The Chief Economist and Senior Vice President for Development Economies at the World Bank, Mr Indermit Gill has stated that Ghana’s growth has been positive but not sufficient.
Addressing the gathering at the launch of the 2024 World Development Report titled: “The Middle-Income Trap” in Accra, on October 10, 2024 Indermit Gill highlighted the need to increase the growth rate without over-reliance on external borrowing.
He recommended maintaining a public Debt-to-GDP ratio of not more than 50 percent to create a more favorable environment for growth.
He urged Ghana to expedite its economic growth whilst carefully managing public debt. He pointed out that despite being classified as a lower-middle-income country for over a decade Ghana’s growth rate has not kept pace with East Asian countries.
Mr. Gill stated that Ghana’s growth has been positive, but not sufficient, highlighting the need to increase the growth rate without over-reliance on external borrowing.
He recommended maintaining a public Debt-to-GDP ratio of no more than 50 percent to create a more favourable environment for growth.
Mr. Gill cited the successes of nations like South Korea and China which sustained high growth rates over decades, expressing confidence that Ghana, with its educated workforce and rich natural resources could achieve similar outcomes.
However, he stressed the importance of balancing public and private investment, emphasising that private sector involvement would be crucial for Ghana’s transition to a high-income economy. He also called for Ghana to leverage its Diaspora and deepen integration with global markets.
Despite the increasingly challenging global economic landscape, Mr. Gill affirmed that Ghana is well-positioned to improve its domestic conditions and achieve sustained growth.
The World Bank has launched its 2024 World Development Report titled: “The Middle-Income Trap” in Ghana, outlining key strategies for developing economies to avoid stagnation in the middle-income bracket.
The report asserts that lower-middle-income countries must transcend investment-driven models by adopting modern technologies and successful business practices from abroad.
Meanwhile, upper-middle-income nations are encouraged to enhance innovation and advance technological frontiers.
To achieve these goals, the report suggests reconfiguring economic structures related to enterprises, labor and energy, thereby fostering greater economic freedom, social mobility and political competition.
Dr. Maxwell Opoku-Afari, First Deputy Governor of the Bank of Ghana underscored the urgent need for strategic investments to drive structural transformation in Ghana’s economy.
He advocated for a more intentional investment approach, asserting that transforming the nation’s economic structure is vital for moving beyond its current middle-income status.

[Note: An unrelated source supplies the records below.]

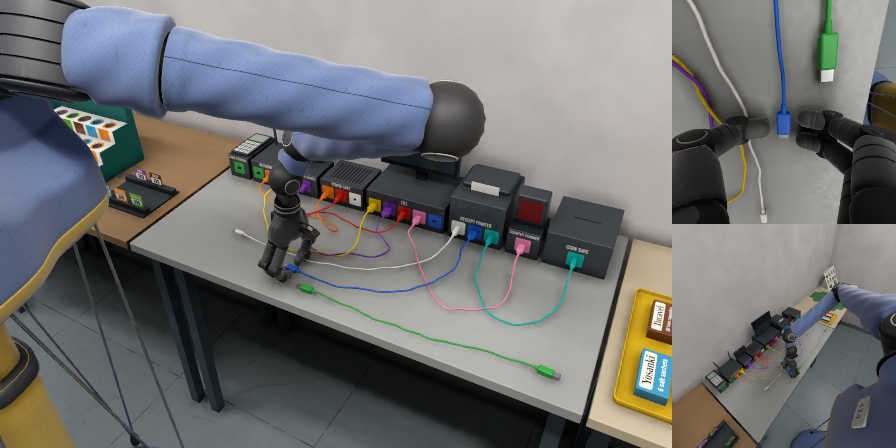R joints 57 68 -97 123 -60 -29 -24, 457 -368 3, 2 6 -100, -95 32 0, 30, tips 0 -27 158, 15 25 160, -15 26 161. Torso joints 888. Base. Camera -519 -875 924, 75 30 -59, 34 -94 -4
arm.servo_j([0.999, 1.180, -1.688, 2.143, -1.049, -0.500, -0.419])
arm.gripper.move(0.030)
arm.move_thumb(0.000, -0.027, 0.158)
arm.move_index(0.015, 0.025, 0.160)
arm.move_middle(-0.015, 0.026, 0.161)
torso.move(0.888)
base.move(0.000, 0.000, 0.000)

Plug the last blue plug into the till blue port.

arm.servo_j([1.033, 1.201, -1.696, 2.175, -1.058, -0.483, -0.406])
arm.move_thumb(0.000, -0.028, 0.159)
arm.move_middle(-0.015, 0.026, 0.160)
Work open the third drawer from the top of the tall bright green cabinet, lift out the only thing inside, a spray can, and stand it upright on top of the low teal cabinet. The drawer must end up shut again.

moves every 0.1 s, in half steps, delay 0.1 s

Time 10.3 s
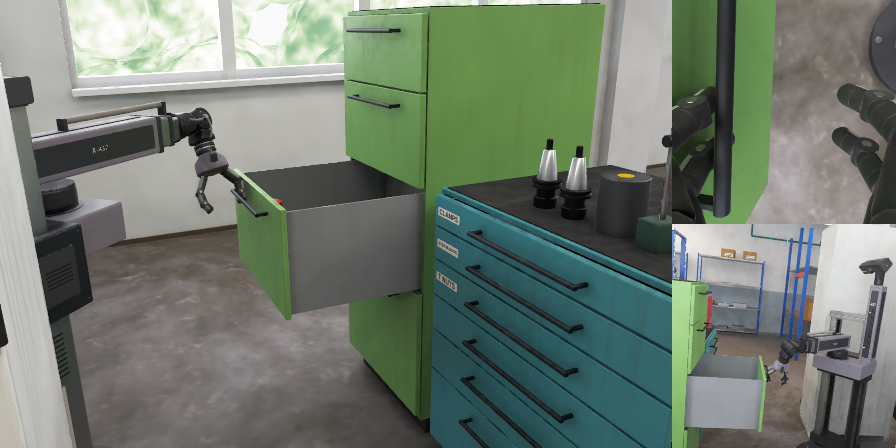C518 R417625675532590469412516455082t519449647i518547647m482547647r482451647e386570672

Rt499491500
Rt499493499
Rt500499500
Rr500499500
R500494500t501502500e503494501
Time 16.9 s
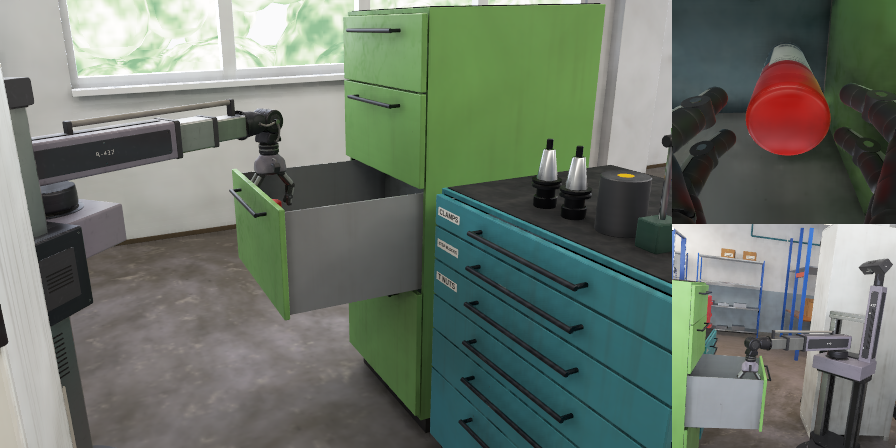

Dr. Opoku-Afari stated that the key issue for Ghana is about investment, emphasising the need for a targeted and transformative investment agenda.
He highlighted that economic growth should be built on solid, sustainable foundations rather than temporary fiscal measures.
His comments reflect a broader recognition of Ghana’s vulnerability to external shocks, illustrated by recent economic turmoil linked to global commodity price fluctuations and dependence on external financing.
Dr. Opoku-Afari also addressed the critical need for enhanced domestic revenue mobilisation. Despite ongoing tax reforms, Ghana’s revenue generation remains insufficient to support long-term growth.
“The quality of revenue mobilisation in Ghana is well below where it should be,” he explained, stressing the importance of broadening the tax base rather than intensifying collections from existing taxpayers.
“We should not continue to scrape the bottom. We need to expand the tax net and involve more people as part of the social contract necessary for structural transformation,” he added.
This approach, he suggested, would not only boost government revenues but also foster a sense of civic responsibility and shared commitment to national development.
He emphasised the importance of scrutinising public spending, arguing that the quality of expenditures is just as critical as revenue generation.
“How do we ensure that our spending is done more efficiently to develop this country?” he questioned.
Addressing these inefficiencies is crucial for Ghana if it hopes to meet its developmental goals while maintaining fiscal discipline.
According to Dr. Opoku-Afari, a core challenge facing Ghana is the lack of “infusion”—a term he used to describe investments that genuinely transform the domestic economy, particularly by nurturing local talent and capacity.
He contrasted this with South Korea’s rapid industrialisation, arguing that foreign investments in Ghana often fail to impart the skills and knowledge necessary for sustainable long-term growth.